= Giovanni Bovara =

Giovanni Bovara Rejna (30 September 1734, Malgrate, not far from Como - 12 October 1812, Milan) was an Italian priest and politician.

==Life==
===Early years===
The second son of Cristoforo Bovara Rejna and Teodora Brentano Riati, Bovara's family had become rich through the silk-trade and silk-production since the early years of the 18th century. This gave Bovara an easy start to his ecclesiastical career, studying in the Milan seminary and ordained priest in Milan Cathedral in 1758. He then joined the congregation of Oblates. He was interested in contemporary literary and cultural life in Milan and entered the Accademia dei Trasformati, excelled in Latin poetry and entered padre Branda's polemics alongside other writers such as Giuseppe Parini.

===Educational reformer===
He was appointed professor of Canonical Institutions at the University of Pavia in 1769, not only due to his own merits but also since he was a strong supporter of state policy in general and of the relationship between the church and state power in particular. In 1772 the Austrian authorities chose him as 'Secretary of Government' (i.e. Minister) for the Duchy of Milan and moved him to a teaching post in Milan's 'Scuole palatine' (Palatine Schools).

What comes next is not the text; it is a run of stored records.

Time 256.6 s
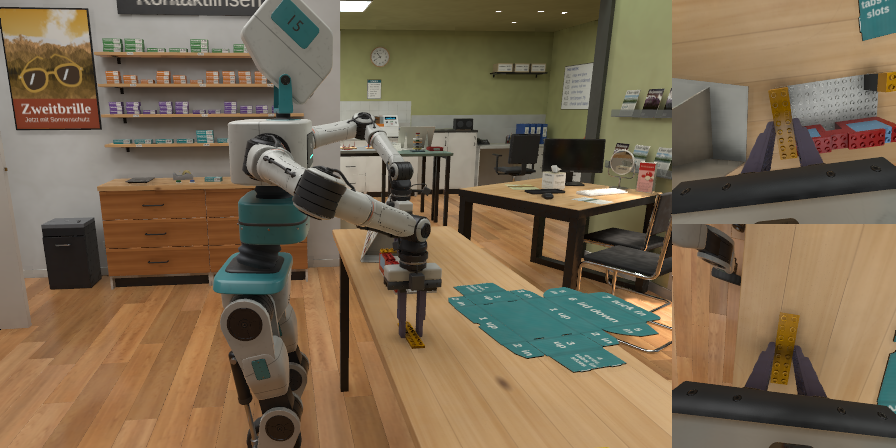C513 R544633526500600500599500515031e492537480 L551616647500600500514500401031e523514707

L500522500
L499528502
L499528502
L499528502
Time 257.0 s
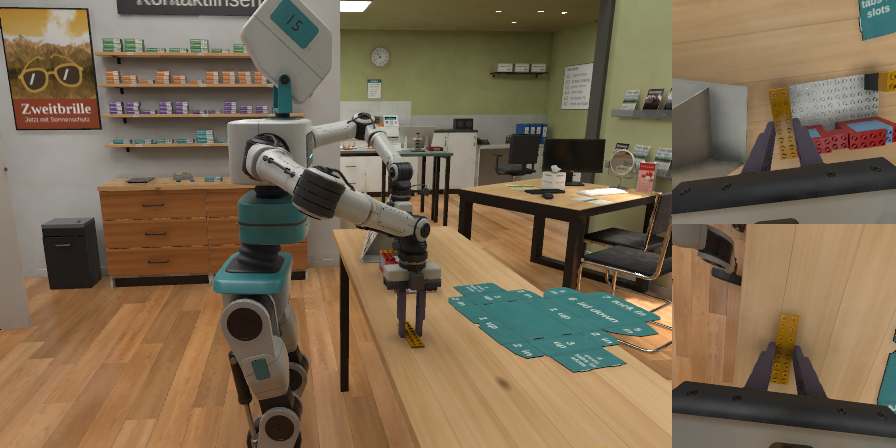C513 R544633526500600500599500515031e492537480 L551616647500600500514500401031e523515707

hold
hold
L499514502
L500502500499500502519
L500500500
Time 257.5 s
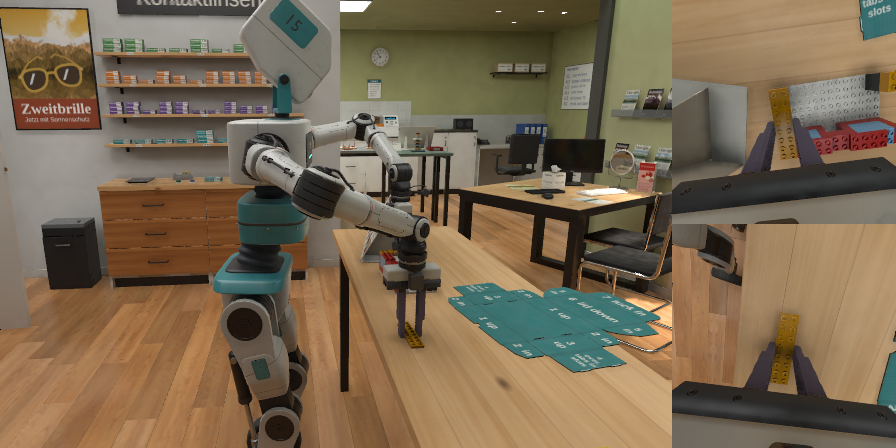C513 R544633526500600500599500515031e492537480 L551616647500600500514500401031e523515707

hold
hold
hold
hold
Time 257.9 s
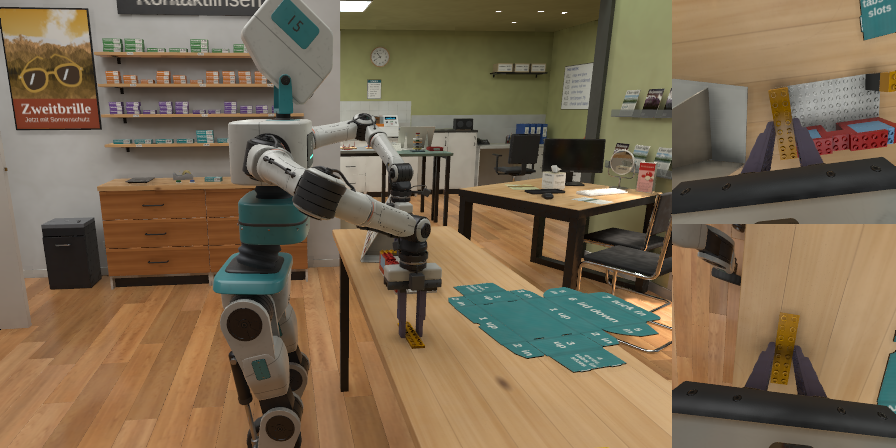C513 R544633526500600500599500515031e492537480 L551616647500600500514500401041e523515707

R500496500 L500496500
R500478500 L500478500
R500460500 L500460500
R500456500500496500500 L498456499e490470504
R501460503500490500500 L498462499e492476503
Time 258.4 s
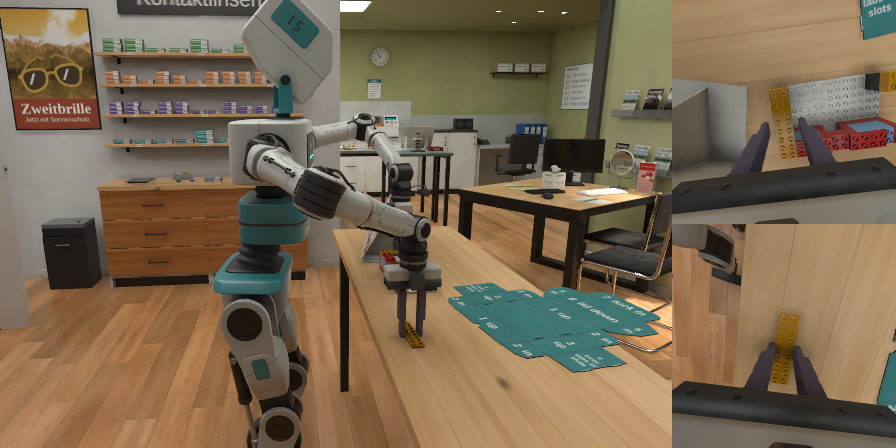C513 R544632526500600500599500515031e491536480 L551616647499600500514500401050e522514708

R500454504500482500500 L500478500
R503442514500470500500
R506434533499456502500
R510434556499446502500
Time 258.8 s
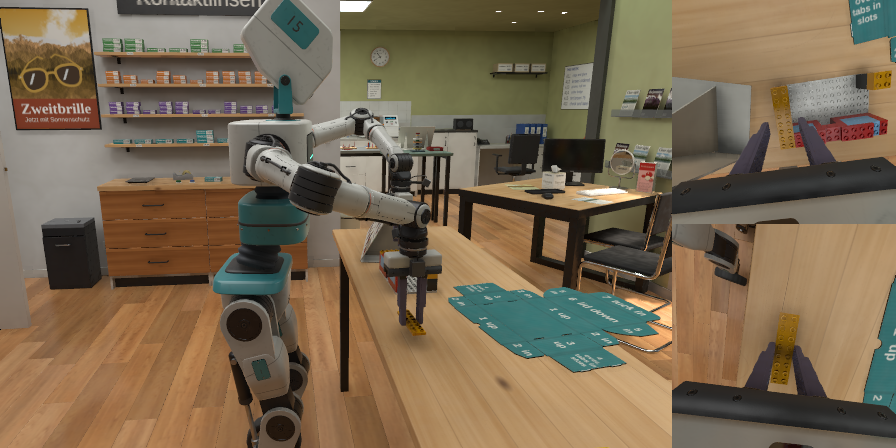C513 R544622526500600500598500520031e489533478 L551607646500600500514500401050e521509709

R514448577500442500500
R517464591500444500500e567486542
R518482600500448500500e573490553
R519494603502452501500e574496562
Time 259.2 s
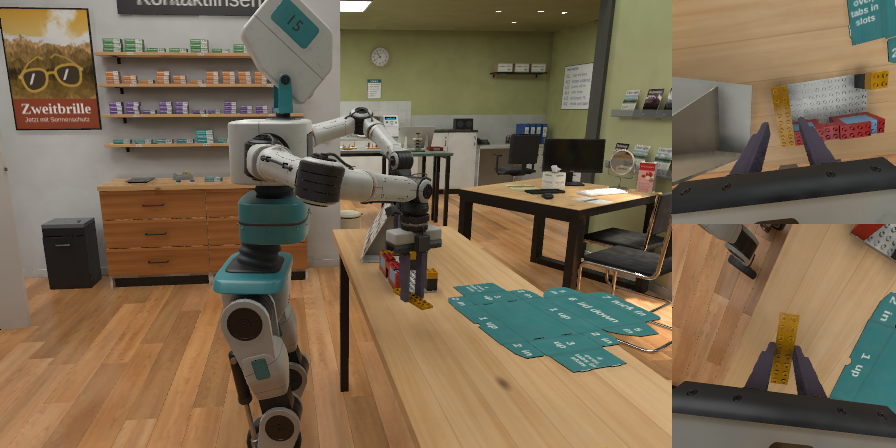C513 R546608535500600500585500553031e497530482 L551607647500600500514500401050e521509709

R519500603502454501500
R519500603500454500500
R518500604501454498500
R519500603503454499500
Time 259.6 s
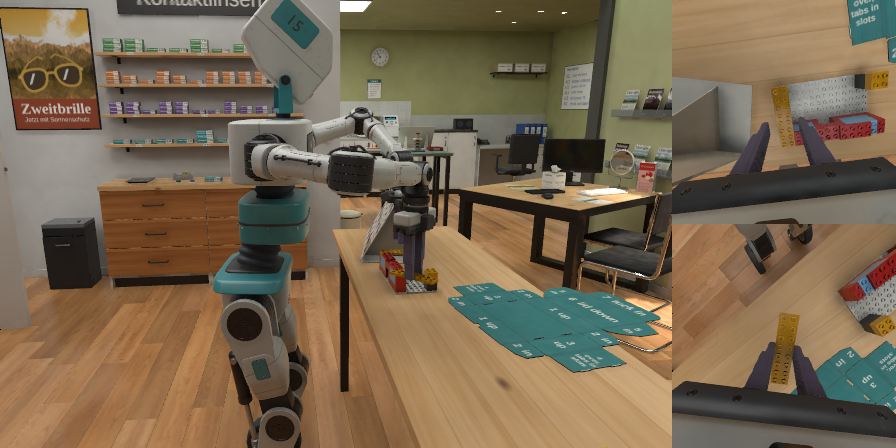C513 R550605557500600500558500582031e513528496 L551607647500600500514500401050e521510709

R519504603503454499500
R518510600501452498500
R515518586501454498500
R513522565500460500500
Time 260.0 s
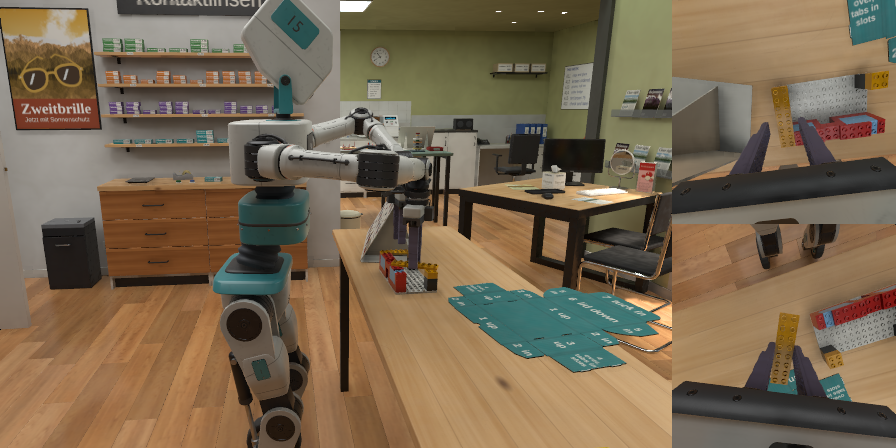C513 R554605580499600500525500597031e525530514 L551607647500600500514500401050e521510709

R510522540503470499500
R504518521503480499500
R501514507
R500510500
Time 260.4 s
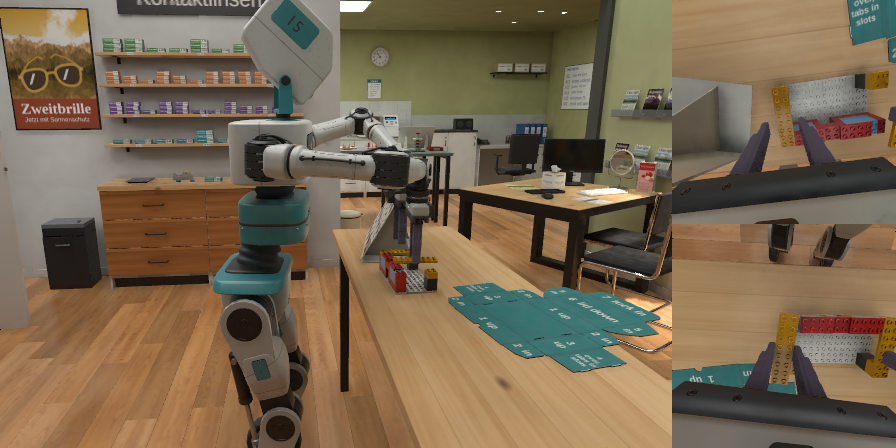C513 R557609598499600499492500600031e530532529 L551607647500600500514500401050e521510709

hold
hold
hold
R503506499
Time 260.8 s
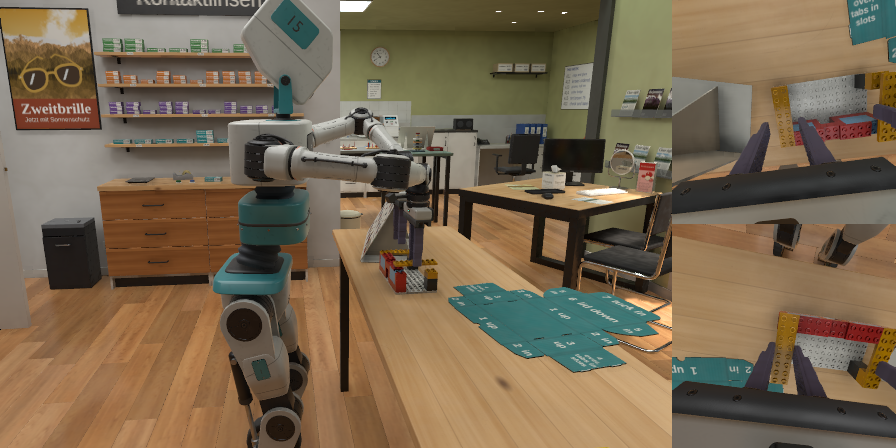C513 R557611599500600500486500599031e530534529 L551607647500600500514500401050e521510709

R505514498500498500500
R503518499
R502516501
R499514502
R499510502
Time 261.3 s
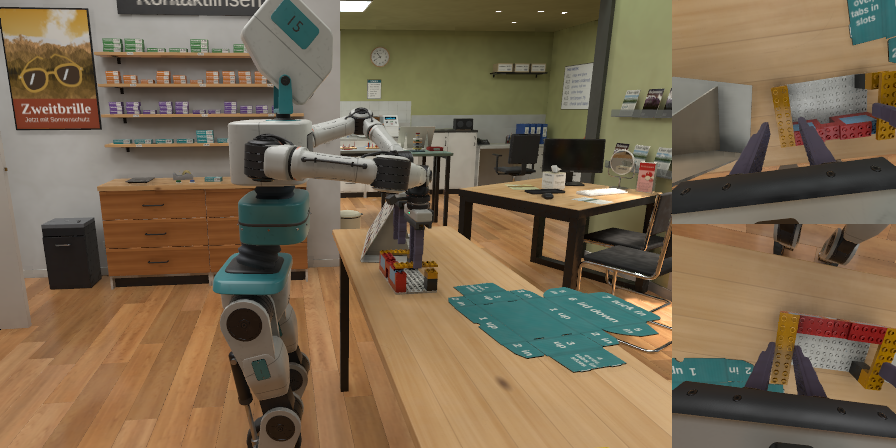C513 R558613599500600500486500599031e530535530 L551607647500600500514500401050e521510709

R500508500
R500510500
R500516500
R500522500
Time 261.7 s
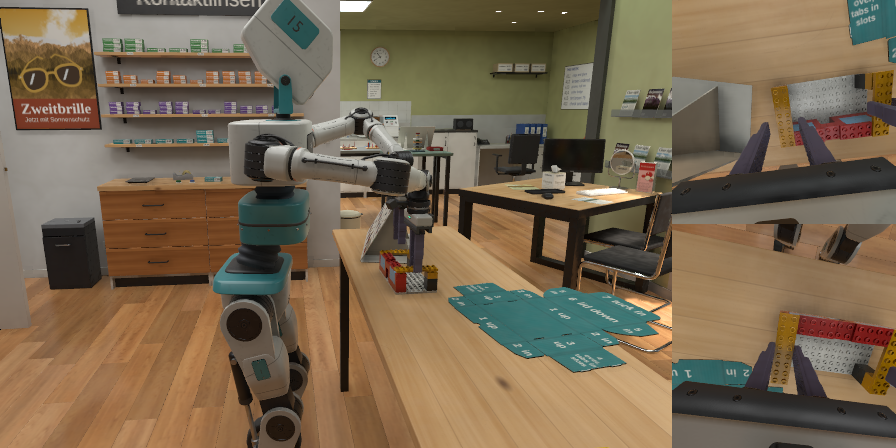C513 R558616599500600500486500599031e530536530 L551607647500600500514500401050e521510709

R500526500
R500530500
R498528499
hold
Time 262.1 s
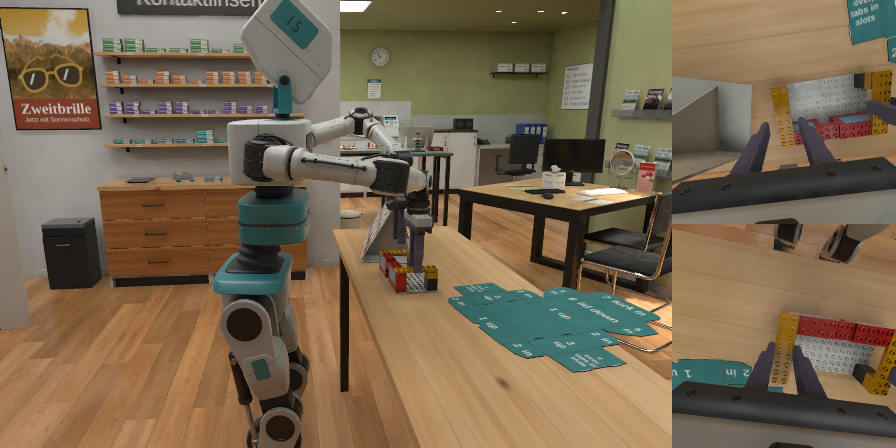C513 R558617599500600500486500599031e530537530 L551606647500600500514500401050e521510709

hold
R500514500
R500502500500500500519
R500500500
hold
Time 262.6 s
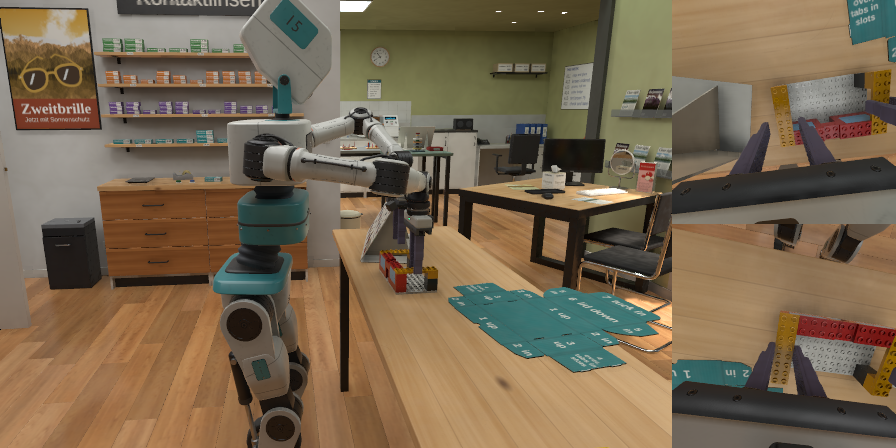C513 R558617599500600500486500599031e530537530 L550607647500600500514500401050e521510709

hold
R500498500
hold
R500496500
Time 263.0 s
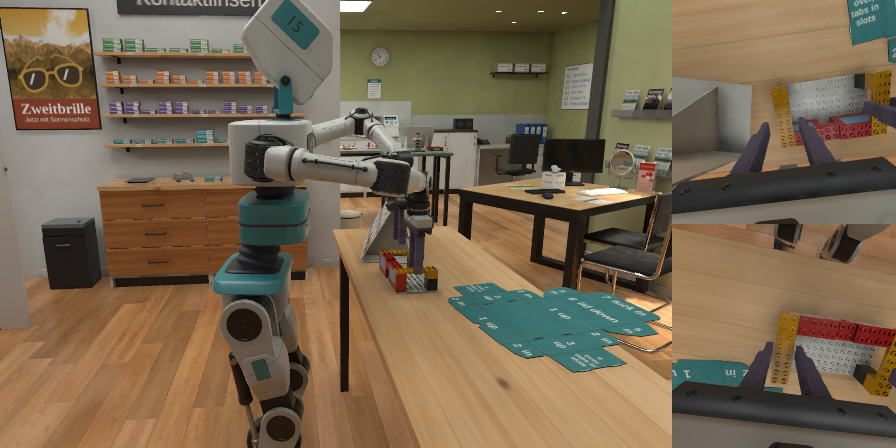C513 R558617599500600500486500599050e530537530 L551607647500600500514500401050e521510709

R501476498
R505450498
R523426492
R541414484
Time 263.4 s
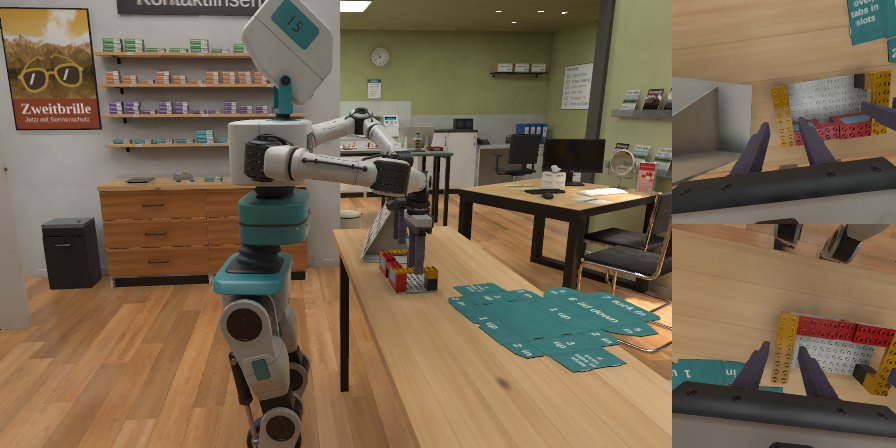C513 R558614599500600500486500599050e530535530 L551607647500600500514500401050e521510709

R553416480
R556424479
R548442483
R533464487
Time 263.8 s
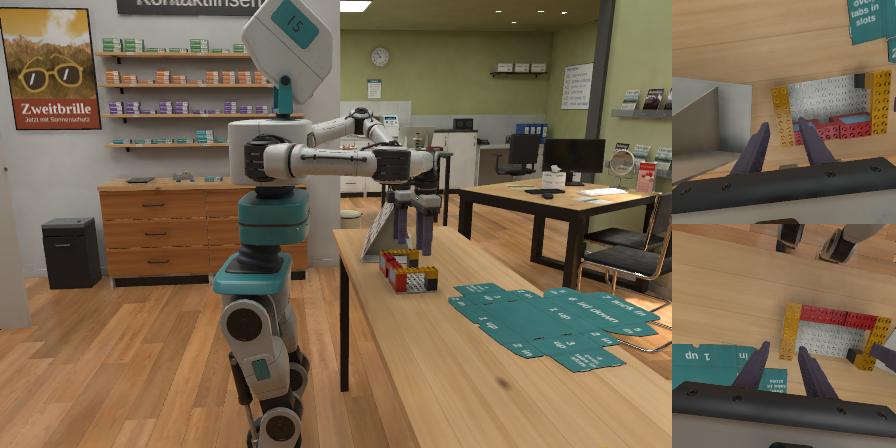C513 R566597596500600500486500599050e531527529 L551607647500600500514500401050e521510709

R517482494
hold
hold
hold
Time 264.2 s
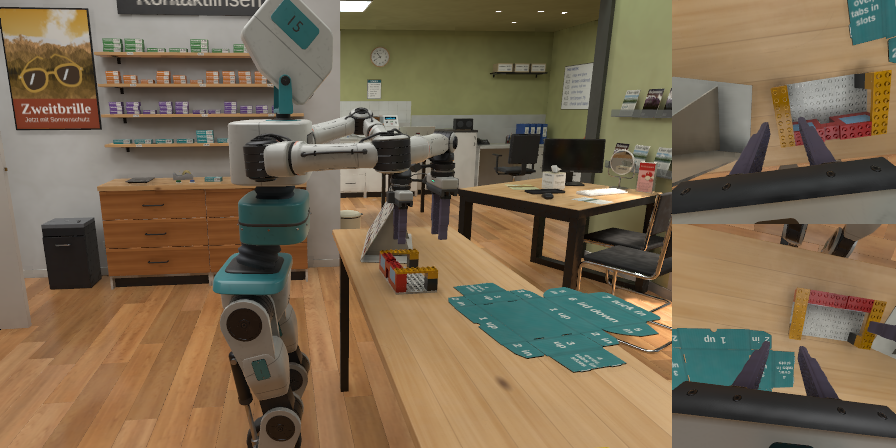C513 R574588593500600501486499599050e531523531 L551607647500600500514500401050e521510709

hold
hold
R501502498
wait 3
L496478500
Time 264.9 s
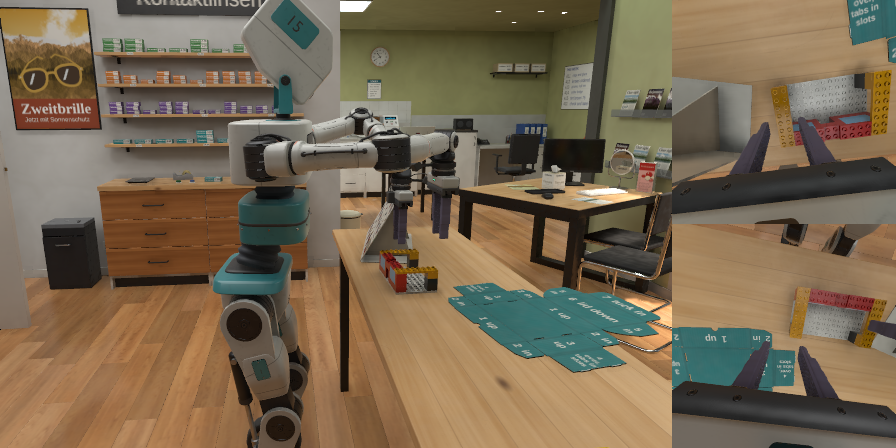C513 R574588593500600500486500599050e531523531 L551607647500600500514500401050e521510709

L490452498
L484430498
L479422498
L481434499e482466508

During these years Bovara began working on education reforms, visiting several schools, colleges, libraries and cultural institutions in Austrian Lombardy between 1771 and 1775. He then experimented with a model for schools in the provinces of Cremona, Lodi and Casalmaggiore, hoping it should be applied to the whole state. He was the first reformer in Italy to realise the need to create three types of schools - primary (where children were taught reading, writing and arithmetic), Italian and Latin grammar schools (to prepare pupils for high school) and craft schools (teaching subjects such as ornamental design, arithmetic and being a merchant). The then-dominant Josephinism looked favourably on Bovara's work and agreed to ask the bishops of the dioceses affected by the reforms to suppress local fraternities considered as redundant to the community's needs. However, Bovara was unable to set up this arrangement in Milan itself due to strong opposition from the archbishop, who only gave into his three-streams school model in 1786.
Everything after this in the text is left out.